Снова заболела голова. Он быстро принял таблетку, запивая водой.
— Опять голова болит? — спросил Матвей Николаевич. — Это после Афгана, когда тебя там ранили?
— Смотрели меня врачи, говорят, не от этого.
— Ты их много слушай. Я ведь с тобой был на месте. Сколько лет с тех пор прошло? Пятнадцать? Даже не заметил. А взрывная волна была сильной. Я думал, тебе конец, а ты, гляжу, выжил. Ну, думаю, все, теперь до смерти не умрешь.

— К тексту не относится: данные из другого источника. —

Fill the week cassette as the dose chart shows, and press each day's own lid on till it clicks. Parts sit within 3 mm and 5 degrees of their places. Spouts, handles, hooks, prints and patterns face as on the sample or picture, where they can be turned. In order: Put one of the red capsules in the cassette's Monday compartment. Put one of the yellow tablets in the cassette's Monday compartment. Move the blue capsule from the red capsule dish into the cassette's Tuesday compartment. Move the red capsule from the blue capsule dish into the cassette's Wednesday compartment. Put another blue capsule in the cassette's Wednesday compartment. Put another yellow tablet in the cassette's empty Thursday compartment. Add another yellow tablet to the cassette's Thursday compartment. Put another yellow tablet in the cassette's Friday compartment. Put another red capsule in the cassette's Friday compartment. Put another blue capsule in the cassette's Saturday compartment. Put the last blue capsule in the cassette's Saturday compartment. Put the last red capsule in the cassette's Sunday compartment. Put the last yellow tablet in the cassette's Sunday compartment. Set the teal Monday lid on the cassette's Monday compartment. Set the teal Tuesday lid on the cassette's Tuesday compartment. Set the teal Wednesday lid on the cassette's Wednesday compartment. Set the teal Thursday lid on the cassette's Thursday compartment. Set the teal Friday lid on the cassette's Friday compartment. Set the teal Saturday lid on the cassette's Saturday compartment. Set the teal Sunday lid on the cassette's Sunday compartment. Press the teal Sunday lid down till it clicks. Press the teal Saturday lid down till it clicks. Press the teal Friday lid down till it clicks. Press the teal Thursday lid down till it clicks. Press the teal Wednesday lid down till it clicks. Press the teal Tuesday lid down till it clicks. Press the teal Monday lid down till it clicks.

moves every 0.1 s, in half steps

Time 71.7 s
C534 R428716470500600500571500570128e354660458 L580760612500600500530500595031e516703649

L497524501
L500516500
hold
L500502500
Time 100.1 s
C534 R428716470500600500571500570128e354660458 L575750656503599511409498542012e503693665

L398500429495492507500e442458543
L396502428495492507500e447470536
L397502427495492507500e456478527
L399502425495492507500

— Дай Бог. Что-нибудь тебе нужно?
— Конечно. Схожу в лабораторию, посмотрю, что там придумали нового твои эскулапы, да и документы нужно подобрать соответствующие. И потом, не надо меня больше сюда вызывать и еще обращаться «Матвей Николаевич». Просто позвони и скажи, что нужно. Твои ребята могут все объяснить и без тебя.
— Договорились, — улыбнулся генерал.
Старик тяжело встал, зашагал к выходу. У дверей он обернулся.
— Только честно. «Ликвидатор» еще жив?
Генерал засмеялся:
— Старый черт, все ведь знаешь!
— Я так и думал. Ты был мой лучший ученик, — кивнул старик. — В Минске я все сделаю как надо. А ты делай все на своем месте. Мало нас осталось, генерал, очень мало. Может, это наш последний шанс. Придут другие — новые, молодые — и решат, что все правильно, все так и должно быть.
— Не придут, — убежденно сказал генерал, — не успеют.
— Дай-то Бог. Только сплю я плохо, генерал, в последние ночи. Очень плохо. Все думаю, может, и я виноват в том, что произошло. Или мы все виноваты. Чего-то мы не доглядели, чего-то не поняли. Теперь нужно исправлять. Прощай.
Когда за ушедшим закрылась дверь, генерал повернулся к селектору, нажал кнопку.
— Викентий Александрович, это я. Проследите, чтобы в лаборатории никого не было, когда к вам зайдет полковник Рокотов. Да, сам. Специальное задание. Можете выдать любые препараты под мою ответственность. Спасибо.
Он положил трубку. Голова продолжала нестерпимо болеть.
ГЛАВА 3
Выходные дни он любил проводить дома. В эти дни он отключал телефон, оставаясь наконец наедине со своими книгами. Это была его страсть, его безумие, которое доставляло ему такое удовольствие. Его близкий друг однажды неодобрительно пробурчал:
— Ты не можешь пройти мимо книжного магазина, как алкоголик — мимо бутылки. Я тоже люблю книги, но до такой степени…
Эта превосходная степень в полной мере реализовывалась только в выходные дни, когда из журнала, где он работал, никто не звонил, вернее, не мог позвонить. И тишина была наградой за его труды. Но в это утро звонок в дверь раздался уже в половине одиннадцатого. Он нахмурился. Дронго не любил неожиданных визитеров, тем более заявлявшихся рано утром в воскресенье.